Did she understand? These words still burned her soul like a red-hot brand. What proved more torturous for her mother—the loss of her son or the realization that her daughter was a mutant?
Her finger hovered over the call button. The desperate desire to hear her mother's voice battled with the paralyzing fear of rejection.
"What if she doesn't even answer?" the whisper dissolved into the evening air. "What if she changed her number long ago?"
A couple in love walked by, their intertwined fingers seeming like a mockery of fate. A familiar pain squeezed her heart—a simple touch, so natural for others, remained a forbidden dream for her.
Memory painted a picture of her first and only kiss. Cade Parker at the school dance—awkward, clumsy, but infinitely happy.
Her mother's number glowed on the screen like a beacon in an ocean of loneliness. What to say after so many years? "Hi, Mom, I miss you"? "Forgive me for everything"? Any words seemed insignificant before the abyss of estrangement.
"Come on," she gripped the phone tighter. "Just press it. What do you have to lose?"
But the answer was obvious—the last thread of hope for maternal acceptance.
Professor Xavier's words echoed in her memory: "Our abilities don't define us, Rogue. Only our choices make us who we are."
In the thickening dusk, the first streetlights came on, scattering gleams across the dark water. She remained frozen, unable to make a choice.
A heavy sigh—and the phone lowered to her knees. Not today. Not yet time. Maybe tomorrow?
Sudden vibration interrupted her thoughts. A message from Drake:
"SOS. Riverside Quarter, Lincoln Street 47. Mutant in the basement, 16-year-old boy.

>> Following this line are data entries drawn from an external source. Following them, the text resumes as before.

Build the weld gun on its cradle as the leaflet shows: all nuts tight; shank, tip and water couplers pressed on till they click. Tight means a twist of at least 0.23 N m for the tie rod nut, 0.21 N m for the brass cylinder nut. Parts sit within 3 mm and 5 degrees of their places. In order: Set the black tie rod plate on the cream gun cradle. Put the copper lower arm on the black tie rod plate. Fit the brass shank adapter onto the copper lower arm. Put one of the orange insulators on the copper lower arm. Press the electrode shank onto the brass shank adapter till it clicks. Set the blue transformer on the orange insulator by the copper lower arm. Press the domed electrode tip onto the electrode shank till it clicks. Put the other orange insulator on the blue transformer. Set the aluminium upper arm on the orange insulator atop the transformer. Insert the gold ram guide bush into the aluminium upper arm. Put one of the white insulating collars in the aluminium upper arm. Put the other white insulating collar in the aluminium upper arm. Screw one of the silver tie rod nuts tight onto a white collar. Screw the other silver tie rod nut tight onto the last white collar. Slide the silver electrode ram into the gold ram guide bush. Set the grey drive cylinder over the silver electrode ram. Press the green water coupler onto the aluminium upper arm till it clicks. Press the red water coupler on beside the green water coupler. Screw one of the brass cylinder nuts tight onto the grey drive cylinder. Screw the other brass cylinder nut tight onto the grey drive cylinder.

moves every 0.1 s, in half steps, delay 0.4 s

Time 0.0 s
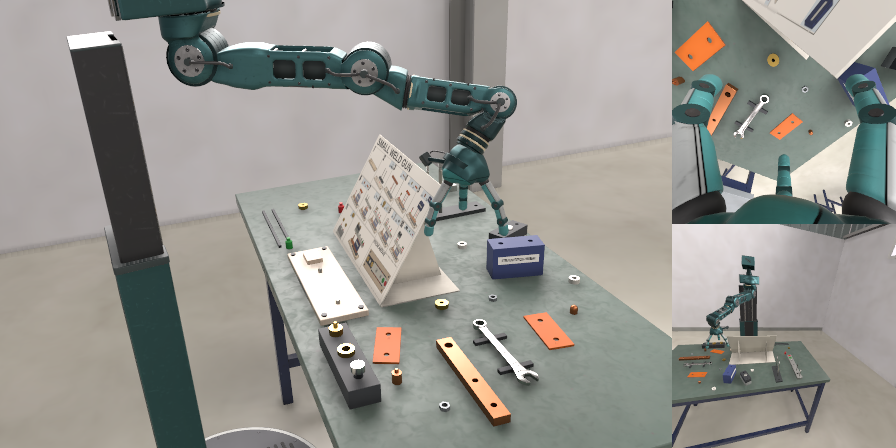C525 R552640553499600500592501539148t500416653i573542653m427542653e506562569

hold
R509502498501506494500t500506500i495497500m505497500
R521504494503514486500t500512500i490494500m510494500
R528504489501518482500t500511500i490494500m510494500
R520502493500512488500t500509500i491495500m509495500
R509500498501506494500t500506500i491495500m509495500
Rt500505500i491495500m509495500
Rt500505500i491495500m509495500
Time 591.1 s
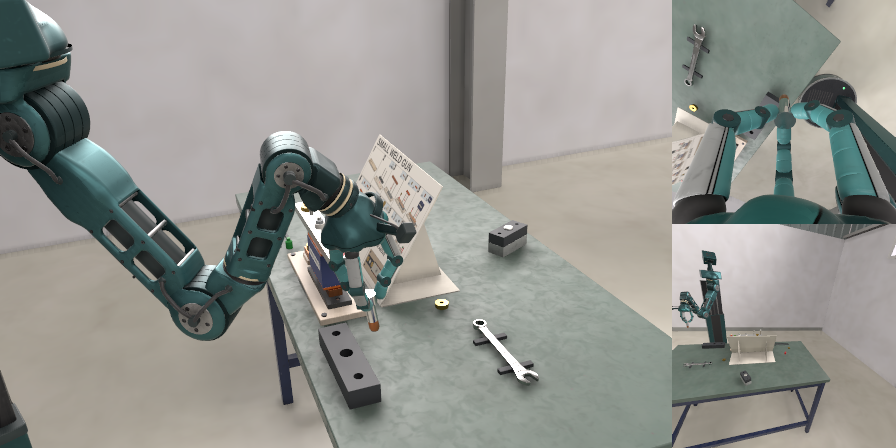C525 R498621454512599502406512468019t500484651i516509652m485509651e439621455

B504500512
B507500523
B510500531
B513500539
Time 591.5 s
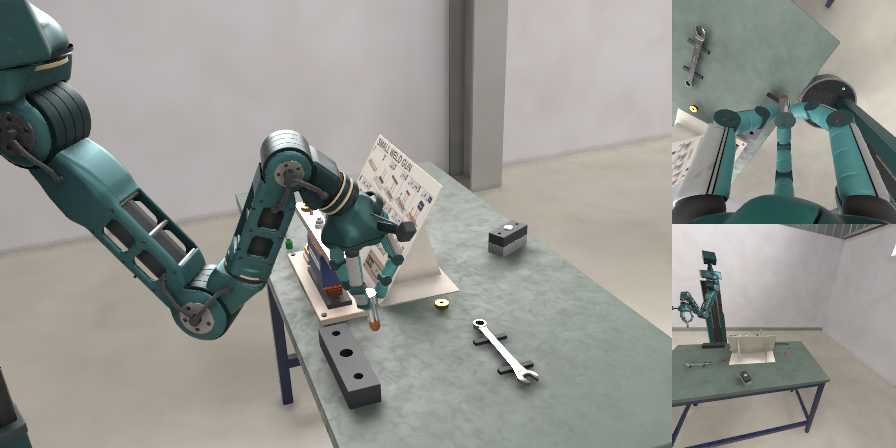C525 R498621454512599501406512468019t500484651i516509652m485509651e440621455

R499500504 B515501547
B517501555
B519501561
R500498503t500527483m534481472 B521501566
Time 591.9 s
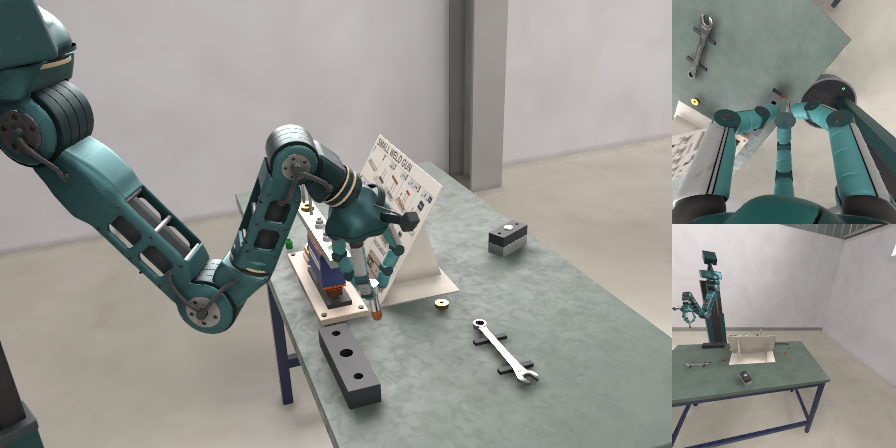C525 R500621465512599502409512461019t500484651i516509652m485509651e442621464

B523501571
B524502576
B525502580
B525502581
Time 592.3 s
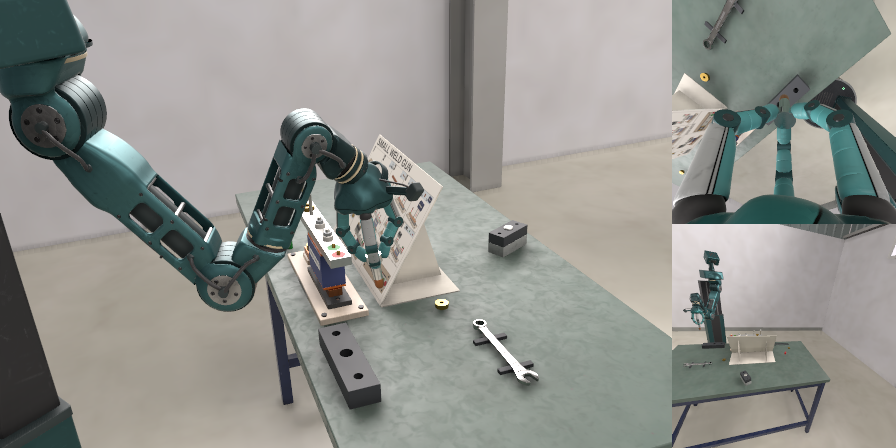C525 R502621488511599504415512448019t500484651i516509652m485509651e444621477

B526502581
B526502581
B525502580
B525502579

No Hank bracelet. No disguise—area patrolled by three Sentinels. Need urgent evacuation."
She straightened up, habitually scanning the sky. "Found time for sentimentality, darling," her inner voice taunted. Gritting her teeth, she took out a half-empty vial from her jacket. The last two pills disappeared into her mouth—complete concentration was required now. Within minutes, the voices quieted, retreating into the depths of her consciousness.
A plan was already forming in her head, based on knowledge of Sentinel patrol routes. Personal concerns dissolved in the urgency of the moment.

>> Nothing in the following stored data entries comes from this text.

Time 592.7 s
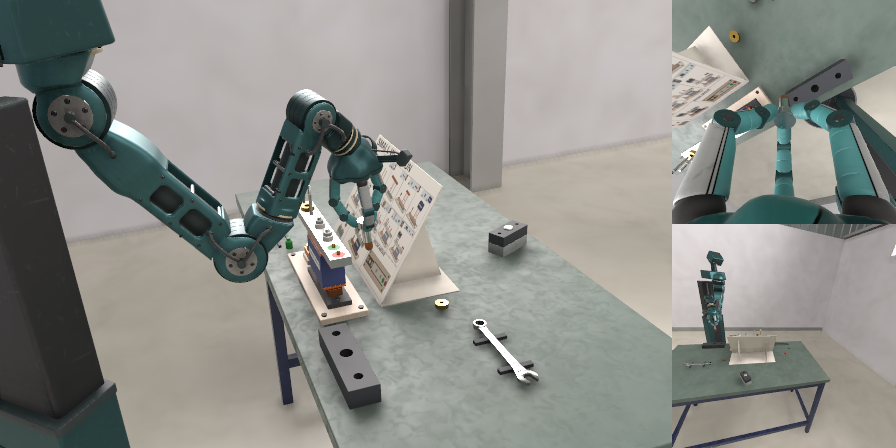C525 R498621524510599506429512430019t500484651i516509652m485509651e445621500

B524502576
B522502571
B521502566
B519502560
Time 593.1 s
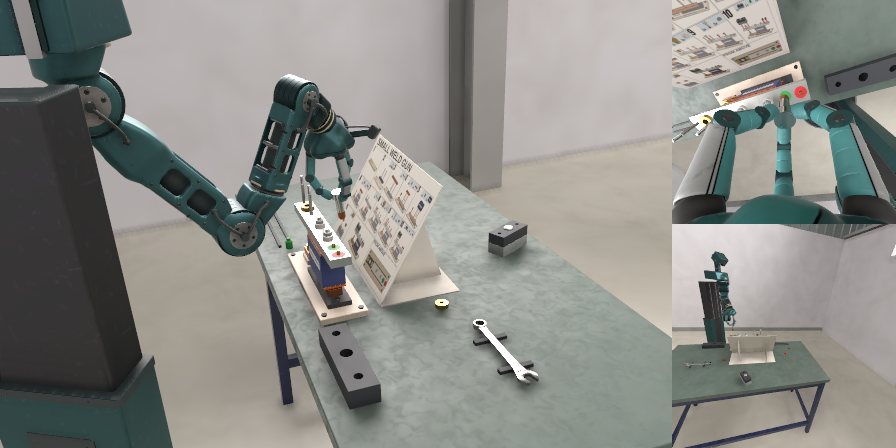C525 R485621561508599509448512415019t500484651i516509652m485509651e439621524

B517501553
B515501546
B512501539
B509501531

"Hold on, I'll be there in 20 minutes," she sent a brief reply.
Zipping up her leather jacket, she made sure no one was nearby. In an instant, her figure dissolved into the evening sky.
Drake met her at the service entrance of the residential complex. In his worn utility technician uniform, he blended into the neighborhood landscape—one of dozens of such workers whose mundane jobs served as cover for rescuing mutants.

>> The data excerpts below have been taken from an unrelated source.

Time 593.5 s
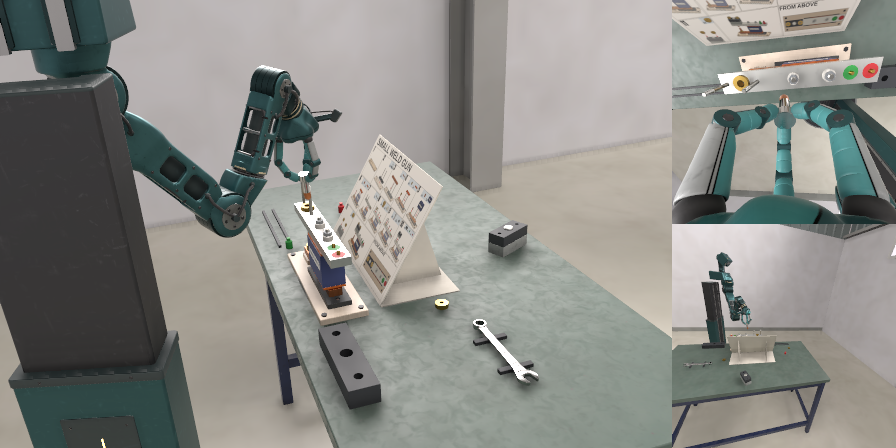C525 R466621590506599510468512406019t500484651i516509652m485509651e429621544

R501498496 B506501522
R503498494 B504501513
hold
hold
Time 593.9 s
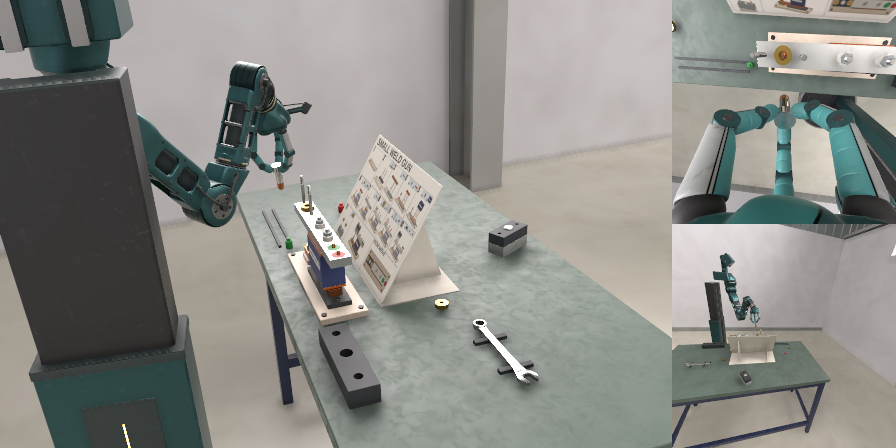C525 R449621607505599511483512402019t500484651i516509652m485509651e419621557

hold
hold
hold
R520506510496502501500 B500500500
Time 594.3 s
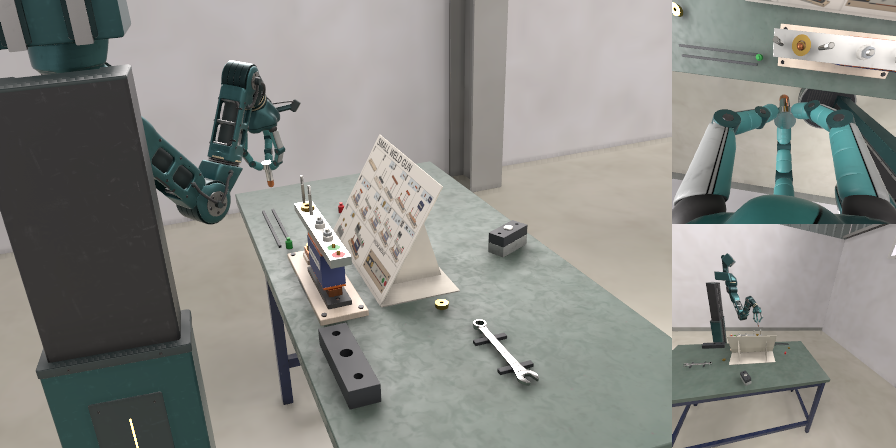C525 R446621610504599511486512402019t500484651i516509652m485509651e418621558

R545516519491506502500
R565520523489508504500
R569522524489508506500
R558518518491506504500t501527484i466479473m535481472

"He's downstairs," Drake whispered, leading her through the service corridor to the basement.
In the dim light of the emergency lamp, she made out a teenager huddled between the boiler and the wall. Richard desperately hid his glowing palms under a baggy jacket.
"This will help conceal your mutation from scanners," she crouched beside him, offering a bracelet. While helping him fasten the device, Drake kept a screwdriver ready—his two-day "wiring repair" had provided the boy with reliable shelter.
"I have a car," he said. "I'll take you to a safe house."
In the night streets of Brooklyn, everything seemed especially deserted. Richard pressed himself into the corner of the back seat, hiding his hands in his pockets. A faint glow still seeped through the fabric.
"My father wanted to turn me in to the cops," he suddenly said, not taking his eyes off the window. "Said a monster like me didn't belong in his home."
"Did it happen at school?" she asked, noticing how the glow in his pockets intensified with the memories.
"No. At home... We were watching TV with my father when a beam of light burst from my hands. I almost hit him..." the teenager's voice faltered. "He shouted that I was dangerous, that people like me belonged in prison. I barely managed to escape."
The car dipped into an alley, avoiding the steady hum of patrolling Sentinels. This route—one of dozens of safe paths to the shelters—she knew by heart.
Exiting first, she carefully surveyed the street. Richard uncertainly climbed out after her, flinching at every sound.
"Thank you, Drake," she said quietly, closing the door. The car dissolved into the darkness.
Joe's Butcher Shop shone as the only beacon on the deserted street. Through the window, the massive figure of the owner was visible, forcefully bringing his cleaver down on a cutting board.
"...best beef in Brooklyn, Mrs. Peterson! You won't find this even in Manhattan!" his booming voice penetrated through the glass.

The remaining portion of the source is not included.